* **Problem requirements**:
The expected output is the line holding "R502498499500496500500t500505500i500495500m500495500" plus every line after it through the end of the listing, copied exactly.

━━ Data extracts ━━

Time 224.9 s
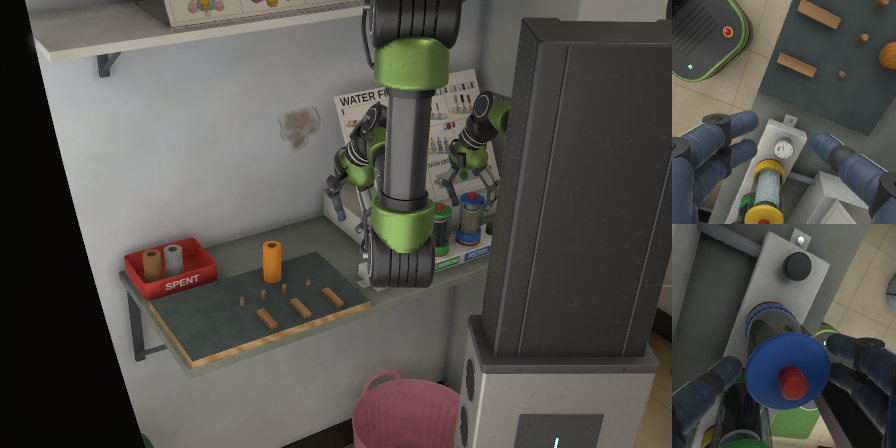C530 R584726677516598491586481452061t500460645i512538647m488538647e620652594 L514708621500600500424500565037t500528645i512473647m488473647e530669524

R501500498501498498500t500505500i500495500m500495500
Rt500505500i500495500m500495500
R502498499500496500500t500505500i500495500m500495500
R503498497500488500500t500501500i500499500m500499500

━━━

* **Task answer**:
R502498499500496500500t500505500i500495500m500495500
R503498497500488500500t500501500i500499500m500499500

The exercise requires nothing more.